Page 3, fig 1 (in both A and B panel) "B. Fragilis" should be "B. fragilis" (in italics),
Page 3, fig 1 (in B panel) secretory IgA should be abbreviated as "SIgA" according to current nomenclature
S-IgA and S-IgM are approved as abbreviations for secretory IgA and secretory IgM, respectively, to avoid confusion with surface immunoglobulins on B cells; accordingly, it is recommended that slg be used to refer to surface immunoglobulins. S also relates to "SC" as the abbreviation for secretory component, which is the distinctive feature of S-IgA (and S-IgM). A significant minority has expressed the view that the hyphenated forms (S-IgA and S-IgM) are unnecessary, and may choose to use unhyphenated forms (SIgA and SIgM).

Page 3, fig 1 description - in "(B) ... Bacteriodes Fragilis..." should be changed to "Bacteriodes fragilis" according to taxonomic nomenclature of species names the latter part should be in lower case (does not matter whether genus name is written in full or abbreviated).

full name of SFB on Page 3, fig 1 description "(B)" is in lower case and on page 3, lines 118-119 - "...Segmented Filamentous Bacteria..." is written in upper case. This needs to be unified throughout the text.

Page 4 line 140 consider using "commensal" instead of "symbiotic"

Page 5 line 196 "..., defined alpha diversity." consider changing to "defined by alpha diversity." or "as indicated by alpha diversity." for better readability of the sentence. And latter on I recommend defining the alpha diversity as a measure of diversity within community (in opposition to beta diversity as a measure of differences between communities) rather than providing the explanation how it is calculated.
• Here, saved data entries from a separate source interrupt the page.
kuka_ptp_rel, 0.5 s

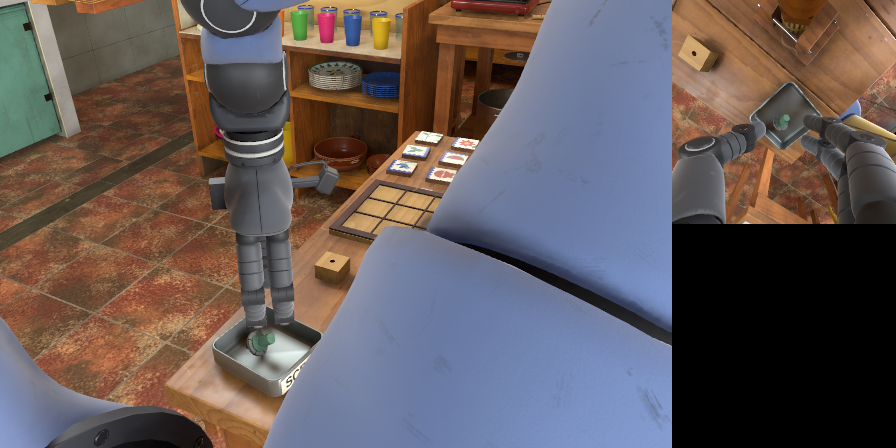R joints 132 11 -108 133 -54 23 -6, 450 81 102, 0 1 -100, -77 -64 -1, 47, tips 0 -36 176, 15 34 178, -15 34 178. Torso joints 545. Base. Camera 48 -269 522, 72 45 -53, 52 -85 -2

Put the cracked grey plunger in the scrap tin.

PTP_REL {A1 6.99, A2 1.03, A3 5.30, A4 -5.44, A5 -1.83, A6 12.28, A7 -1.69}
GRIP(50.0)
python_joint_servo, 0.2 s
Line 206 - "These mice presented with lower intestinal diversity..." make the sentence more clear rephrasing it and including that the diversity corresponds to intestinal microbiota composition as indicated by decreased alpha diversity measure. In present state it may look intriguing whether mice have any anatomical diversity regarding a part of intestine described as "lower" (as the differences in the anatomy of human and rodent GIT exist).
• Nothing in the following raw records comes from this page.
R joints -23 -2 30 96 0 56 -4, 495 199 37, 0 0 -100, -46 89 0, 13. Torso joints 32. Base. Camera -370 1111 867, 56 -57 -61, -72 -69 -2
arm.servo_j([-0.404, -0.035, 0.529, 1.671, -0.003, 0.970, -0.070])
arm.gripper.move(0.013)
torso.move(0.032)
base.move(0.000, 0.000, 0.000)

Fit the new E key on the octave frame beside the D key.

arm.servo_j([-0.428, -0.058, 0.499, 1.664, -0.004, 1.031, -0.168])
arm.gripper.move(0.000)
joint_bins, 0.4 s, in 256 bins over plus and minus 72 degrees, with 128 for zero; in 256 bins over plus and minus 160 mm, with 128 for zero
Line 244 - taxonomic (genus) names should italicized "...Lactobacillus and Bifidobacterium..."

Line 376 - "Actinobacteria" (phylum) name should be in italics

Line 377 - "spp." in regular font (not italics)

Line 377 - "Firmicutes" (phylum) name should be in italics

Line 378 - "Proteobacteria" (phylum) name should be in italics

Author Response

We thank the Reviewer for the positive comment. We agree with all the suggestions and we modified the manuscript accordingly.

In particular, please see lines:

- 146-147

- 172-174

- 189-194: as suggested, we added the concept of “wildling” mice

- 226-228

Moreover, we modified the figure and we corrected all the terms as suggested.